Small Lab, Big Data

Wednesday, 8 March 2023

Automating life, it can’t be that hard – surely….

“Machine intelligence is the last invention that humanity will ever need to make.”

Nick Bostrom

Automated Machine Learning (AutoML) is the process of automating the end-to-end process of applying Machine Learning to real-world problems. In a typical ML application, experts must apply the appropriate data pre-processing methods, feature engineering, feature extraction, and feature selection to make the data set most accessible for ML. Following these pre-processing steps, practitioners must then perform the algorithm selection and hyper-parameter optimization to maximize the predictive performance of the final ML model. Since many of these steps often go beyond the capabilities of laypersons, AutoML has been developed as an artificial intelligence-based solution to the ever-growing challenge of applying ML. Automating the end-to-end process of applying ML offers the benefits of producing more straightforward solutions, faster creation of these solutions, and models that often outperform hand-designed models.

Oracle AutoML UI

AutoML User Interface (AutoML UI) is an Oracle Machine Learning interface that provides you no-code automated machine learning modelling. When you create and run an experiment in AutoML UI, it performs automated algorithm selection, feature selection, and model tuning, thereby enhancing productivity as well as potentially increasing model accuracy and performance.
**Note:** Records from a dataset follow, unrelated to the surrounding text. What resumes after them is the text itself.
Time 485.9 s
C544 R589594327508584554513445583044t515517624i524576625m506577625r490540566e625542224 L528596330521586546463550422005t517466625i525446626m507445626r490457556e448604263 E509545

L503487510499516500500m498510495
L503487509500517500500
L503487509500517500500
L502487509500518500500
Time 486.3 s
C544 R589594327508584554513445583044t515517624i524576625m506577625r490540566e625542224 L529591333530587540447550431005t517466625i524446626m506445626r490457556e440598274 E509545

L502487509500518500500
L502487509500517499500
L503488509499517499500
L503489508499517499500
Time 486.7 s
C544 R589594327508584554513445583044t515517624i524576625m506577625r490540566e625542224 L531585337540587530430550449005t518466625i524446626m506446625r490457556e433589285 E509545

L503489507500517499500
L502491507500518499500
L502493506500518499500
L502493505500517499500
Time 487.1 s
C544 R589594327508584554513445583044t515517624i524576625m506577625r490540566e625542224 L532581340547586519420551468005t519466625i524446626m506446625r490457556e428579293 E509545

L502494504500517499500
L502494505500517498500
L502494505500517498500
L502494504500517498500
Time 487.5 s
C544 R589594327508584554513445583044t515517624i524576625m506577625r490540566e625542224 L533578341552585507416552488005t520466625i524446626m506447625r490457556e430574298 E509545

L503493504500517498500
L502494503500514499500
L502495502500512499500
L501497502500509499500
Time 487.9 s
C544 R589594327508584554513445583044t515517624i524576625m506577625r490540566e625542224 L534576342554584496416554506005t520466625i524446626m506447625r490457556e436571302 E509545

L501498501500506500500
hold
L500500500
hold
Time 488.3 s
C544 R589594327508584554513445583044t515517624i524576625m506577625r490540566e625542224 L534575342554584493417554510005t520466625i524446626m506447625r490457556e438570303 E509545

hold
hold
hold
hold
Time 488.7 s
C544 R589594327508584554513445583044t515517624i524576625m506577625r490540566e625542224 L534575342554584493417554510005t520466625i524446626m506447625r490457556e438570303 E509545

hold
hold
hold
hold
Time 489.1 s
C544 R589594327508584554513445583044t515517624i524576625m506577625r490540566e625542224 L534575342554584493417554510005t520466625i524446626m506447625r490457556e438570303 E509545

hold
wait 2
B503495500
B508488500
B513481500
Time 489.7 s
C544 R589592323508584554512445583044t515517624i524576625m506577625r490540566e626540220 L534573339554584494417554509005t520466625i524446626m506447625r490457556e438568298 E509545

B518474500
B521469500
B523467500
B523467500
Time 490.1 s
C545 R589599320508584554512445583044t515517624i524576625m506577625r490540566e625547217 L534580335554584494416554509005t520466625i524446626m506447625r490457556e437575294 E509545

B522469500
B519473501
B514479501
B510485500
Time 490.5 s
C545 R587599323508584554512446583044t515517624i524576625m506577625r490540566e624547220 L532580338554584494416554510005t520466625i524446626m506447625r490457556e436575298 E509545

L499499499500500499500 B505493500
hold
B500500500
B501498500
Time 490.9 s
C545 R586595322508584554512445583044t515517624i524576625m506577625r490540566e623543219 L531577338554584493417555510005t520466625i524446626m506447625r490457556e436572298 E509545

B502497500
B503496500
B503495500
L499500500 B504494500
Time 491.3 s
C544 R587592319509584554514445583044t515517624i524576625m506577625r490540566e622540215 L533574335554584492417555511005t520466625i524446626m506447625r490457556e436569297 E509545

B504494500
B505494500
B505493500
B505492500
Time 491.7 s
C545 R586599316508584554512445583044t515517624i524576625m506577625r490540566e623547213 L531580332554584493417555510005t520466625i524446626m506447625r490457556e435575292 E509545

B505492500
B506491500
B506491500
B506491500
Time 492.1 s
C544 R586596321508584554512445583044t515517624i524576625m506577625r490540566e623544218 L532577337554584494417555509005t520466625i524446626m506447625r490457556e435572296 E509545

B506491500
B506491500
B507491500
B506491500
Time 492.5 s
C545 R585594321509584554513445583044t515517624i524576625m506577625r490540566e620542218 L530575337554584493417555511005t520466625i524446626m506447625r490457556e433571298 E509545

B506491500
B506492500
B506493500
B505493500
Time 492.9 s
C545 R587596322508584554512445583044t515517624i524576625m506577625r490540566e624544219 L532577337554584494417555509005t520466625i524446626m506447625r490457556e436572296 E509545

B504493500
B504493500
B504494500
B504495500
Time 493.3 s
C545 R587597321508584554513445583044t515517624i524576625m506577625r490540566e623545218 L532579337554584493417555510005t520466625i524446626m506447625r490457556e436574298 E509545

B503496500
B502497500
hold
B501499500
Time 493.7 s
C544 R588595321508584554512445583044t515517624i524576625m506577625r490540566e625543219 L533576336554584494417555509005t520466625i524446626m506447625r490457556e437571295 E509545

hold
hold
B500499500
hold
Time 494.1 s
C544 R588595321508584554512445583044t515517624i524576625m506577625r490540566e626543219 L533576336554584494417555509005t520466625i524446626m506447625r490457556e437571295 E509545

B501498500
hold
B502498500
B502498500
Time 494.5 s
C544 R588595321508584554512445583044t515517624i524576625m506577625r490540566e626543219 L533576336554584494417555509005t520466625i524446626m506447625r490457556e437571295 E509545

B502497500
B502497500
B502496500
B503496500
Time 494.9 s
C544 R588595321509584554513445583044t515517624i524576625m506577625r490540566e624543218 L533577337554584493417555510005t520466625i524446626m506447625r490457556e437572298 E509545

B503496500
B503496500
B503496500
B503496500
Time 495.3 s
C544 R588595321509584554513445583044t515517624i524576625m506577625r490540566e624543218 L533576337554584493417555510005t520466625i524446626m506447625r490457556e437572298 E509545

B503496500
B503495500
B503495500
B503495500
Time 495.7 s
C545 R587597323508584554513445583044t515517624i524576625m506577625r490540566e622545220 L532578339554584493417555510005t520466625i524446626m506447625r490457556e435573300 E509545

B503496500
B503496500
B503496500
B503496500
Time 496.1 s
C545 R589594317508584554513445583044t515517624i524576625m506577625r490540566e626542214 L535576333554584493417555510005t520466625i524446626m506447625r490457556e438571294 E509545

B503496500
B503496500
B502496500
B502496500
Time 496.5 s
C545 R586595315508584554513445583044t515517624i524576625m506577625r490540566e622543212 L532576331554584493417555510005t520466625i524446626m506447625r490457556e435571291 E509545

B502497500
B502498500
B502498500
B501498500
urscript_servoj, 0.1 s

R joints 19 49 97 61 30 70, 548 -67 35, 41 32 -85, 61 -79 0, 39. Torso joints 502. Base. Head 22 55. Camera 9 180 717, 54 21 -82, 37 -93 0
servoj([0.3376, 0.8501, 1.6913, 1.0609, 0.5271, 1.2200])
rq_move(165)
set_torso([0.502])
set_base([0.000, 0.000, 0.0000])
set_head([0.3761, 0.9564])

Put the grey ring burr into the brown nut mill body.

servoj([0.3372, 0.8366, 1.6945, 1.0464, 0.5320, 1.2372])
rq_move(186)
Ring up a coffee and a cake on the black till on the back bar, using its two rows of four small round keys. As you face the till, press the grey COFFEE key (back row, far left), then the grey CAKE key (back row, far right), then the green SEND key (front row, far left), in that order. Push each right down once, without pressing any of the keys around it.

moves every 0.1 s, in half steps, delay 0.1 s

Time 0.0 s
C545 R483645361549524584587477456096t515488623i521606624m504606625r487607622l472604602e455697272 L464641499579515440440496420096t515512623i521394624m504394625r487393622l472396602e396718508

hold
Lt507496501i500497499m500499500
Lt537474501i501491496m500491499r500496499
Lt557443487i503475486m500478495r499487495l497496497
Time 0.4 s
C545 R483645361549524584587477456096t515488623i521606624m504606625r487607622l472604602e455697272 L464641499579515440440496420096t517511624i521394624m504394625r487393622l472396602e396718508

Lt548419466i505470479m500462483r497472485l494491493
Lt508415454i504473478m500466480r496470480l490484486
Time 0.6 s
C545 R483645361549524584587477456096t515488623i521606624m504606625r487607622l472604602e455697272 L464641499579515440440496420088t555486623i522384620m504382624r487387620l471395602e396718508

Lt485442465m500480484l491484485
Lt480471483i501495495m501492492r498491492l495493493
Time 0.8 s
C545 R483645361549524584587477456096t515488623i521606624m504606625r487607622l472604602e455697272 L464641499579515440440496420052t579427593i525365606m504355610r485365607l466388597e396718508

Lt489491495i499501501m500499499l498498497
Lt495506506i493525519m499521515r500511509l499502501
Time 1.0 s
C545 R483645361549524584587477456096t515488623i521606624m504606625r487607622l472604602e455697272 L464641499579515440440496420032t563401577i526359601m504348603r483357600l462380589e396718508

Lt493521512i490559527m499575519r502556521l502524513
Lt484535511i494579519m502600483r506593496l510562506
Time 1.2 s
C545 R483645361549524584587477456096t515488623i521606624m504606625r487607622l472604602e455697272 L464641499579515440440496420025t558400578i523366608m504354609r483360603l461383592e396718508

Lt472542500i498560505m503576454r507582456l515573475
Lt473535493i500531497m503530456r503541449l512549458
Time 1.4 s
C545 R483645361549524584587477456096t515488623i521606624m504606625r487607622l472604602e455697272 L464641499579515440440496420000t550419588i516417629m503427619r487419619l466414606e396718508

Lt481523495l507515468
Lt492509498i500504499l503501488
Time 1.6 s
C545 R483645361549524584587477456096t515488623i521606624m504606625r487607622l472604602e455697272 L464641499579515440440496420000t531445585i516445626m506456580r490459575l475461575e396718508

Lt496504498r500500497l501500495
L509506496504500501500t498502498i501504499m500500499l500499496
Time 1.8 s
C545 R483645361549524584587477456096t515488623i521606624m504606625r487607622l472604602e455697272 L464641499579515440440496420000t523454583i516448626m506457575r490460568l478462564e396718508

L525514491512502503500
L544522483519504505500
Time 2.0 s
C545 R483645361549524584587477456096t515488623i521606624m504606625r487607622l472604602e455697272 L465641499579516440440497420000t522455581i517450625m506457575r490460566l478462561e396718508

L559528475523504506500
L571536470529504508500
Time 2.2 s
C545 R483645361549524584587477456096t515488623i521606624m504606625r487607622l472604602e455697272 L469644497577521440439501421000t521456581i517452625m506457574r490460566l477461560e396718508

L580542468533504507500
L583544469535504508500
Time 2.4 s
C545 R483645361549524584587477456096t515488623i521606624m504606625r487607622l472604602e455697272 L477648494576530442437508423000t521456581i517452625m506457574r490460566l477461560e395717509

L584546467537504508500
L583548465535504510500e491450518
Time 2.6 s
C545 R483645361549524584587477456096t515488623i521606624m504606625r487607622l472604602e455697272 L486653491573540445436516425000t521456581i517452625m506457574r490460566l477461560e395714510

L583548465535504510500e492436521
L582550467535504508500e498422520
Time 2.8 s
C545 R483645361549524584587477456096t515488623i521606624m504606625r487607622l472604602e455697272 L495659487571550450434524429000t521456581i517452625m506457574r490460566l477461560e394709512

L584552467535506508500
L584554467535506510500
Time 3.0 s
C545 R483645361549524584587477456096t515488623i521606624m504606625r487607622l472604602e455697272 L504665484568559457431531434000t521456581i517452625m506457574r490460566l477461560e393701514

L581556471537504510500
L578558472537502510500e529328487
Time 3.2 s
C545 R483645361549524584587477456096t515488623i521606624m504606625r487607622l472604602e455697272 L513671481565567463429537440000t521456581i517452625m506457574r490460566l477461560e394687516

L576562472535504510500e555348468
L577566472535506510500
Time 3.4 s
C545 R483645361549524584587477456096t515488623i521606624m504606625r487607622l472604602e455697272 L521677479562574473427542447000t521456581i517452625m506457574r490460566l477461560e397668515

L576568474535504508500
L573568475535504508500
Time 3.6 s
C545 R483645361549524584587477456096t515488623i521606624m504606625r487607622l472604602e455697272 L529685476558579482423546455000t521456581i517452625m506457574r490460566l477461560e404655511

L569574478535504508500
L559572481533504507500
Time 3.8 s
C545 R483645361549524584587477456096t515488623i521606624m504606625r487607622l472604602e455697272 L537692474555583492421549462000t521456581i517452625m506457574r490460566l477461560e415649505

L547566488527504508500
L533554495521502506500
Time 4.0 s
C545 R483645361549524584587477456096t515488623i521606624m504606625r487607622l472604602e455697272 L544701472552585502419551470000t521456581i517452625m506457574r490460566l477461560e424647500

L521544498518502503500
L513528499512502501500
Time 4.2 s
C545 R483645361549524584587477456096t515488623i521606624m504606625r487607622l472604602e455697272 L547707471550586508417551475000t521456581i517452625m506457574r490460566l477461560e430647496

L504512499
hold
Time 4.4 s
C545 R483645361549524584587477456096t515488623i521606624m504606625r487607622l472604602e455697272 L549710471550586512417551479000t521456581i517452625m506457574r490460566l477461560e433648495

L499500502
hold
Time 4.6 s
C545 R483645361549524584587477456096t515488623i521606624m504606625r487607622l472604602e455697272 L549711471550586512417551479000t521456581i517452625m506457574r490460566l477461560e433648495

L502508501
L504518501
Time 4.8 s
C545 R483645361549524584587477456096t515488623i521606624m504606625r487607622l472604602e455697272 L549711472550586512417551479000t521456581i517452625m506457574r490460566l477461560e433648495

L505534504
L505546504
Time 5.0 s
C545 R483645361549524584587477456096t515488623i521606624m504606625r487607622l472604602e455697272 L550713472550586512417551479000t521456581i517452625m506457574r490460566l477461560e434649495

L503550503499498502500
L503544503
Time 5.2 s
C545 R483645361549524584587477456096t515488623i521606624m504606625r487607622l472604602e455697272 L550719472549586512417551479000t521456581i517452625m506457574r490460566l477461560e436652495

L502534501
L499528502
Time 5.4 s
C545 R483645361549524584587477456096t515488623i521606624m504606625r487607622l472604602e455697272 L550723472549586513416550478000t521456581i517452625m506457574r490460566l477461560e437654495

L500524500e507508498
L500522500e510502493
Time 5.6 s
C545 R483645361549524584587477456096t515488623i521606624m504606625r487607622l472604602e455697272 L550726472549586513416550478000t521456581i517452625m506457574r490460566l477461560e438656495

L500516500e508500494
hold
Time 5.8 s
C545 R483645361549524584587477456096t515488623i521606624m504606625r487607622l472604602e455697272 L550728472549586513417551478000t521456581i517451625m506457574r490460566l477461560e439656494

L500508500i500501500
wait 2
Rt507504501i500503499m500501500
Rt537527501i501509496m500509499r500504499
The following steps comprise a machine learning modelling workflow and are automated by the AutoML user interface:

Algorithm Selection: Ranks algorithms likely to produce a more accurate model based on the dataset and its characteristics, and some predictive features of the dataset for each algorithm.
Adaptive Sampling: Finds an appropriate data sample. The goal of this stage is to speed up Feature Selection and Model Tuning stages without degrading the model quality.
Feature Selection: Selects a subset of features that are most predictive of the target. The goal of this stage is to reduce the number of features used in the later pipeline stages, especially during the model tuning stage to speed up the pipeline without degrading predictive accuracy.
Model Tuning: Aims at increasing individual algorithm model quality based on the selected metric for each of the shortlisted algorithms.
Feature Prediction Impact: This is the final stage in the AutoML UI pipeline. Here, the impact of each input column on the predictions of the final tuned model is computed. The computed prediction impact provides insights into the behaviour of the tuned AutoML model.

Tuesday, 21 February 2023

Natural what now - NLP

“A different language is a different vision of life.”

Federico Fellini

I realised in my last blog, I didn't really provide enough description as to what NLP is or its history. So a quick blog to fill the readers in :)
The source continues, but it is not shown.